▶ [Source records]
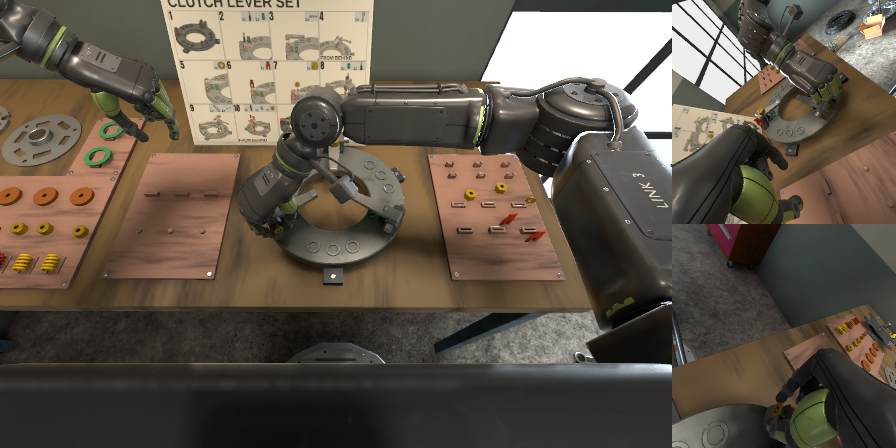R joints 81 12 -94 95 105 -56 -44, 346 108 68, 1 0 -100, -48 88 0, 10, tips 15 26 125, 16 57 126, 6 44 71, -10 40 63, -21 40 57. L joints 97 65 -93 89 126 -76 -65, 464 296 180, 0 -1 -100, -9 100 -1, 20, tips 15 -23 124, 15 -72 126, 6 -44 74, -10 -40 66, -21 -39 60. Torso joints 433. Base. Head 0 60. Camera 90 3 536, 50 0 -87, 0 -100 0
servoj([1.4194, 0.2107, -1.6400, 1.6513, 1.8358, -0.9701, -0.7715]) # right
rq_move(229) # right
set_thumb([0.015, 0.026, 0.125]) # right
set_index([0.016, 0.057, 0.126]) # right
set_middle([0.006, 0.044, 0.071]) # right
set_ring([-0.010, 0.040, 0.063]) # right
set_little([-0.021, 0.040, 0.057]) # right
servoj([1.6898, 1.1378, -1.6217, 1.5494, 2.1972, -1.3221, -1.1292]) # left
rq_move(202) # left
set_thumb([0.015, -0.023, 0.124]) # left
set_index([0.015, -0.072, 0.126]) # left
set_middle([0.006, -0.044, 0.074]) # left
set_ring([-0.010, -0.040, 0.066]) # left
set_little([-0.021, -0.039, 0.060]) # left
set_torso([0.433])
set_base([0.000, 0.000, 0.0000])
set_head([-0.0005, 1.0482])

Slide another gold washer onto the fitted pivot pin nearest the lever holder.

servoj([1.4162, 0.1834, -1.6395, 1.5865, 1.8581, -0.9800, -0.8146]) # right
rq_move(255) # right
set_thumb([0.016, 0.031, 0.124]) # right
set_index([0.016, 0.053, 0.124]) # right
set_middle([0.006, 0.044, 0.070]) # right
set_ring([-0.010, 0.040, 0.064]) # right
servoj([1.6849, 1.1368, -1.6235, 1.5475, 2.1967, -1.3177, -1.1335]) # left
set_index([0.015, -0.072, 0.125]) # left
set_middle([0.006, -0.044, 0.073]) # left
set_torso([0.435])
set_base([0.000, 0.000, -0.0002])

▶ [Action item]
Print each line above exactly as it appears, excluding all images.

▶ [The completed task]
R joints 81 12 -94 95 105 -56 -44, 346 108 68, 1 0 -100, -48 88 0, 10, tips 15 26 125, 16 57 126, 6 44 71, -10 40 63, -21 40 57. L joints 97 65 -93 89 126 -76 -65, 464 296 180, 0 -1 -100, -9 100 -1, 20, tips 15 -23 124, 15 -72 126, 6 -44 74, -10 -40 66, -21 -39 60. Torso joints 433. Base. Head 0 60. Camera 90 3 536, 50 0 -87, 0 -100 0
servoj([1.4194, 0.2107, -1.6400, 1.6513, 1.8358, -0.9701, -0.7715]) # right
rq_move(229) # right
set_thumb([0.015, 0.026, 0.125]) # right
set_index([0.016, 0.057, 0.126]) # right
set_middle([0.006, 0.044, 0.071]) # right
set_ring([-0.010, 0.040, 0.063]) # right
set_little([-0.021, 0.040, 0.057]) # right
servoj([1.6898, 1.1378, -1.6217, 1.5494, 2.1972, -1.3221, -1.1292]) # left
rq_move(202) # left
set_thumb([0.015, -0.023, 0.124]) # left
set_index([0.015, -0.072, 0.126]) # left
set_middle([0.006, -0.044, 0.074]) # left
set_ring([-0.010, -0.040, 0.066]) # left
set_little([-0.021, -0.039, 0.060]) # left
set_torso([0.433])
set_base([0.000, 0.000, 0.0000])
set_head([-0.0005, 1.0482])

Slide another gold washer onto the fitted pivot pin nearest the lever holder.

servoj([1.4162, 0.1834, -1.6395, 1.5865, 1.8581, -0.9800, -0.8146]) # right
rq_move(255) # right
set_thumb([0.016, 0.031, 0.124]) # right
set_index([0.016, 0.053, 0.124]) # right
set_middle([0.006, 0.044, 0.070]) # right
set_ring([-0.010, 0.040, 0.064]) # right
servoj([1.6849, 1.1368, -1.6235, 1.5475, 2.1967, -1.3177, -1.1335]) # left
set_index([0.015, -0.072, 0.125]) # left
set_middle([0.006, -0.044, 0.073]) # left
set_torso([0.435])
set_base([0.000, 0.000, -0.0002])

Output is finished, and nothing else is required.